Here, we will validate the model on test data.
with torch.no_grad():
# Generate prediction
y_val = model(cat_test, cont_test)
# Compute loss
loss = torch.sqrt(criterion(y_val, y_test))
print(f'RMSE: {loss:.8f}')
RMSE: 3.24607873
This means that on average, predicted values are within ±$3.2 of the actual value.
Now let's look at the first 20 predicted values:
print(f'{"PREDICTED":>12} {"ACTUAL":>8} {"DIFF":>8}')
for i in range(20):
diff = np.abs(y_val[i].item()-y_test[i].item())
print(f'{i+1:2}. {y_val[i].item():8.4f} {y_test[i].item():8.4f} {diff:8.4f}')
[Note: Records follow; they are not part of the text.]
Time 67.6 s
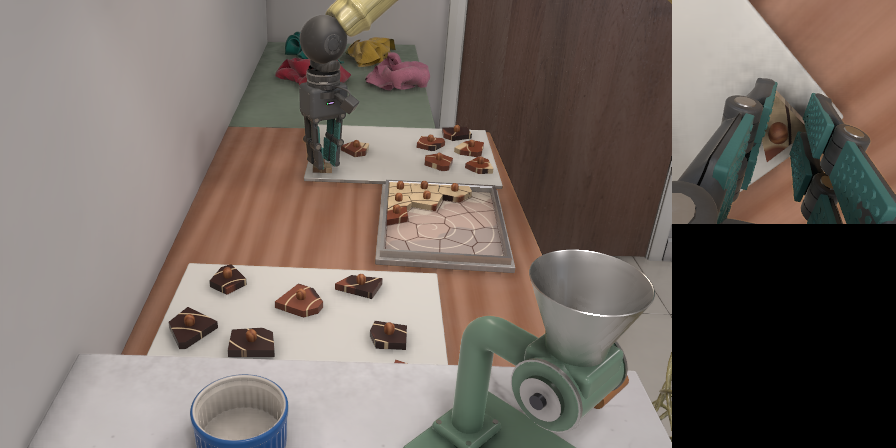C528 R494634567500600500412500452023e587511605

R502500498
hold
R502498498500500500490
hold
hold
PREDICTED ACTUAL DIFF 1. 5.2433 2.9000 2.3433 2. 23.3398 5.7000 17.6398 3. 5.7719 7.7000 1.9281 4. 13.4511 12.5000 0.9511 5. 5.1976 4.1000 1.0976 6. 6.6128 5.3000 1.3128 7. 3.3402 3.7000 0.3598 8. 17.9253 14.5000 3.4253 9. 4.5816 5.7000 1.1184 10. 11.3231 10.1000 1.2231 11. 7.0768 4.5000 2.5768 12. 6.2211 6.1000 0.1211 13. 6.5000 6.9000 0.4000 14. 13.2582 14.1000 0.8418 15. 5.6556 4.5000 1.1556 16. 40.2175 34.1000 6.1175 17. 2.2090 12.5000 10.2910 18. 5.2140 4.1000 1.1140 19. 10.4609 8.5000 1.9609 20. 5.8903 5.3000 0.5903
So while many predictions were off by a few cents, some were off by $17.65.
Here, we will save the state of the model (weights & biases) and not the full definition.
if len(losses) == epochs:
torch.save(model.state_dict(), 'TaxiFareRegModel.pt')
print('Model saved')
else:
print('Model has not been trained. Consider loading a trained model instead.')
Model saved
In this project, we used PyTorch to predict taxi fare precies for the NY taxi fare dataset. We built a TabularModel()
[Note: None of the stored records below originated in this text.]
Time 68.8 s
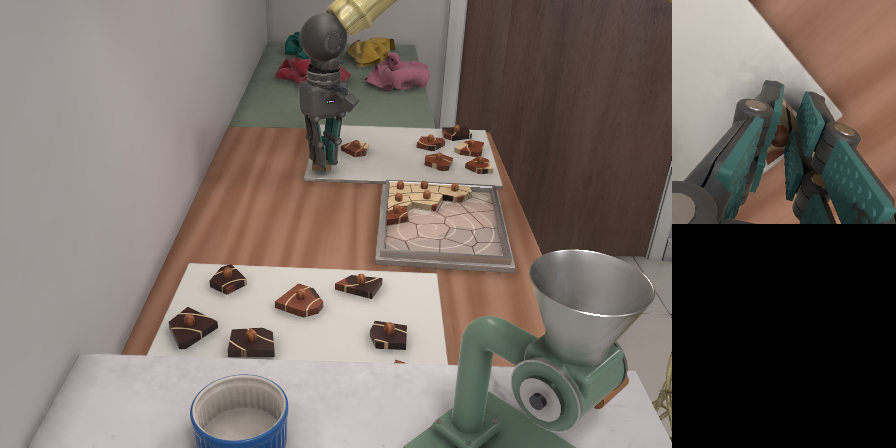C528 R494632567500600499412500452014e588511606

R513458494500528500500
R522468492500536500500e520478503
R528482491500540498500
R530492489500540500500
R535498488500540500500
class to handle both categorical and continous variables. A Fully Connected Network with 3 hidden layers of size [200,300,200] was used. ReLu
activation function was used on each layer, the layer was normalized and then a dropout layer was used to randomly drop 40% of the data. The model was run for 300 epochs resulting in an RMSE of 3.24.